Android Police said: "Though the core gameplay remains the same, the digital version of Clue is filled to the brim with new character art, animations, music and sound effects, and possibly the most elaborate Clue board ever made".

==Clue: Unravel the Clues and Crack the Case (2009)==

===Plot and gameplay===
Rather than being a board game, Clue played out more like a simple point-and-click game where the player traveled around the rooms from the mansion to collect clues from the 6 suspects to decipher whodunnit. Each case was time limited, and every action taken used up a set amount of time. Successfully making a correct suggestion within the allotted time gave the player the maximum 4-star score for the level. The player character is a reporter who has to get the top story to solve a case, and get a promotion.

===Development===
Game designer Elijah Renard explained:

When working at EA Mobile, my second project was Clue Mobile. Since Hasbro was also re-branding Clue/Cluedo, we were given lots of freedom regarding gameplay. The core essence of the game obviously had to be Clue/Cluedo, but we could make new rules and new ways to solve the mystery. At this point, we knew we liked the concept and core game mechanic, but how would this paper prototype translate into a mobile game? It was time to prototype with my good old friend Adobe Flash. Within about a week of Movieclips and ActionScript we could navigate in the mansion, talk to suspects, search objects and use the core annotation tools. We were very satisfied and confident this would work so I went back to my desk and started to write the famous Game Design Document. We created a level design tool so I could integrate all the scenarios and puzzles, while supporting our external writer.

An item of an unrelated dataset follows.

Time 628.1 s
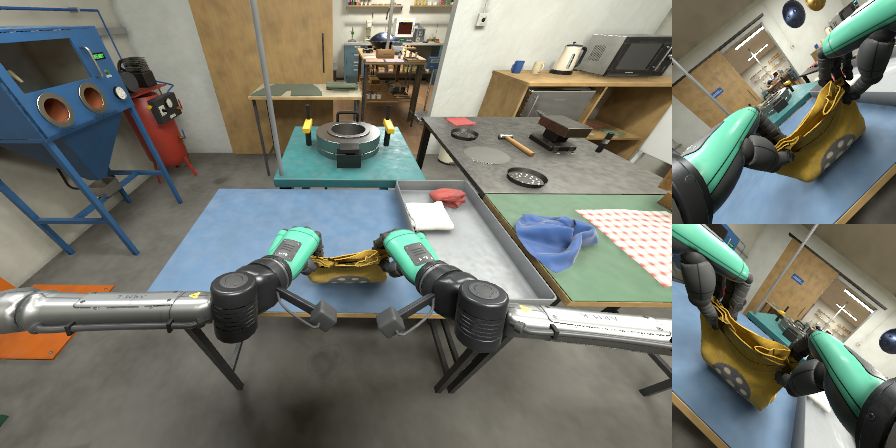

As of 2014, EA removed Clue from the App Store along with several older titles. Users who have previously bought the game can restore it to their devices via iTunes.

===Reception===
148apps gave the game 4 out of 5 stars: "Albeit quite different from the traditional Clue board game experience, this app is an excellent mystery solving puzzler. For any fan of murder mysteries, even lovers of the original Clue board game, Clue for the iPhone is a great addition to the app inventory". AppSafari rated the game 2.5 out of 5: "You know the saying "As the official CLUE app", I was expecting a standard board game app in the style of Trivial Pursuit or Monopoly, but this goes a completely different direction, following in the footsteps of a point and click adventure game, only really, really badly", though noted "the art and sound look great, and the interface is smooth and intuitive". AppSpy gave the game the highest rating of 5, praising the "great visual style and artwork", the ease of "controls and screen navigation", and the "challenging puzzle game" elements, while criticising it for being single player only, and that "this reinvention of Clue is a definite change from the original and may take some time to get used to". AppVee described Clue as a "Flash game", and noted it was reminiscent of the old Carmen Sandiego games where characters told the player clues to advance along the level. It noted the game gets quite hard toward the later levels and takes some problem solving skills to complete. It praised the "beautiful" art direction, though criticised its "frustrating" gameplay.

AppAdvice wrote: "Clue for the iPhone is a fun game that is almost infinitely replayable, very pleasing to the eye and ear with stylized graphics and a catchy background soundtrack, and it has redefined how we think of the game of Clue, and, for that matter, how we think of adapted board games to devices like the iPhone". Slidetoplay gave the game its highest score of 4 (Must Have), concluding: "Besides being more difficult than the original, which might turn off a few people, this new version improves on the original in every way. It takes a timeless game concept and makes it fresh without sacrificing any of the fun...Clue fans looking for straight port may be disappointed, but this reinvention is brilliantly clever and provides hours of sleuthing". GatdgetReview gave the game 9/10, writing that Clue "takes a classic board game and seamlessly translates it to a portable medium with virtually no glitches at all". PocketGamer wrote: "Clearly a game that's had some thought put into it, Cluedo's bucketfuls of style only add to an already great game".